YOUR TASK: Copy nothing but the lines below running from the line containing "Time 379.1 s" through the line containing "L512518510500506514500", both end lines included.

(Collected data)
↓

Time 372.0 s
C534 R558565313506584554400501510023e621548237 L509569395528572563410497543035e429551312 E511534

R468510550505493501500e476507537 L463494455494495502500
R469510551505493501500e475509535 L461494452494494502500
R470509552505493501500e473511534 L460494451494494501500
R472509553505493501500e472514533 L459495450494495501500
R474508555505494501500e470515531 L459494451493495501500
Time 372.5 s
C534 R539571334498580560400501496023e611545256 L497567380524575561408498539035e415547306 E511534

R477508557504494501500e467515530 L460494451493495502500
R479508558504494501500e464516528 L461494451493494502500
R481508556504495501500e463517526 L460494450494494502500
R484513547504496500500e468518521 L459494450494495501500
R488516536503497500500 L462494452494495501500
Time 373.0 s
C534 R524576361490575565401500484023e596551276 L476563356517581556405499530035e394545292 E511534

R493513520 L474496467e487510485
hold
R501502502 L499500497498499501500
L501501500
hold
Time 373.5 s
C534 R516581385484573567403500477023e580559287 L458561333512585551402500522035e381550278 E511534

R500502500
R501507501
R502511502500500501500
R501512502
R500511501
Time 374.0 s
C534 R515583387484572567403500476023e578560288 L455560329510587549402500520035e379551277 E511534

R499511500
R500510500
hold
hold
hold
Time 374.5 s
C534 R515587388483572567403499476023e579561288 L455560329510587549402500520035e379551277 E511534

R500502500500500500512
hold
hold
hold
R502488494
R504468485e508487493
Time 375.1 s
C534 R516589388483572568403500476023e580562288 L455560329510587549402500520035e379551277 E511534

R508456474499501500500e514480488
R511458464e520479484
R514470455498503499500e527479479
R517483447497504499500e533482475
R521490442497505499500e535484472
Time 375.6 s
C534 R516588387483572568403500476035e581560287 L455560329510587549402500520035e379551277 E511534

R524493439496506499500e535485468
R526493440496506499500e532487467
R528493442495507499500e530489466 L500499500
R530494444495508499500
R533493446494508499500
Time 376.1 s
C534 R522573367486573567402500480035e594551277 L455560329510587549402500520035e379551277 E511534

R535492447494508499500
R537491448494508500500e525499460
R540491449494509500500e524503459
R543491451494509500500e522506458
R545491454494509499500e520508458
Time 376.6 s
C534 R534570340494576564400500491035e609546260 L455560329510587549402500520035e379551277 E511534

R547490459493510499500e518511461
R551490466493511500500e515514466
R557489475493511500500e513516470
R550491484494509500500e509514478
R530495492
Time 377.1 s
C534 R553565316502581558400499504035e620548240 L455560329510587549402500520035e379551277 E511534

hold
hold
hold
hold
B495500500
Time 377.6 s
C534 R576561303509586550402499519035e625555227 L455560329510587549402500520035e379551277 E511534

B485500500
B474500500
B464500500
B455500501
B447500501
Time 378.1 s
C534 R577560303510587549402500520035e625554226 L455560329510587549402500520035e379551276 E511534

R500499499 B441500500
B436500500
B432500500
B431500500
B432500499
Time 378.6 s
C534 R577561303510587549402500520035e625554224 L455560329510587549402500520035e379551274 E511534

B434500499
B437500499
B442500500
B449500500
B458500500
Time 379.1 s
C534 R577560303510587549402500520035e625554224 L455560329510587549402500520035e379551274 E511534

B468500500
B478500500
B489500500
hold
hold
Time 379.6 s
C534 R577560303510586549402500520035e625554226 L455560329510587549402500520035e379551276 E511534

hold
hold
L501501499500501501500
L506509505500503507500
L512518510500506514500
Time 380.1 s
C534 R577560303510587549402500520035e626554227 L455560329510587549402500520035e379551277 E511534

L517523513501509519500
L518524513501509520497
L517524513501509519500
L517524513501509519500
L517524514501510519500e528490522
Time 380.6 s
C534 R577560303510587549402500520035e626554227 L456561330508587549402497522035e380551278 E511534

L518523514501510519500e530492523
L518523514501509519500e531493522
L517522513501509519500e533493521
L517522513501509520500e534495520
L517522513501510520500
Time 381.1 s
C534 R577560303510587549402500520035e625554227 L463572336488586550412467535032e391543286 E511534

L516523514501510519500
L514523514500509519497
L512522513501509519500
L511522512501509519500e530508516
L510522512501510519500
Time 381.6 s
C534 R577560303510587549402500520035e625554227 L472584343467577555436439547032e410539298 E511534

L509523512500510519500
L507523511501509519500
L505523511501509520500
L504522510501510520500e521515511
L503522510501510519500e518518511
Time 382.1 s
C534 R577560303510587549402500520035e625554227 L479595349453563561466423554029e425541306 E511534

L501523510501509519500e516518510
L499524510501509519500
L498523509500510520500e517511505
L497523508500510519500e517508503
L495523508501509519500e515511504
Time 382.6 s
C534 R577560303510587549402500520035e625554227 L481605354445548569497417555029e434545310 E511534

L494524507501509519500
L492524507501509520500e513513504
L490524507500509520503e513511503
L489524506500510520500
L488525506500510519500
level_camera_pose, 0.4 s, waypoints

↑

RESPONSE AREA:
Time 379.1 s
C534 R577560303510587549402500520035e625554224 L455560329510587549402500520035e379551274 E511534

B468500500
B478500500
B489500500
hold
hold
Time 379.6 s
C534 R577560303510586549402500520035e625554226 L455560329510587549402500520035e379551276 E511534

hold
hold
L501501499500501501500
L506509505500503507500
L512518510500506514500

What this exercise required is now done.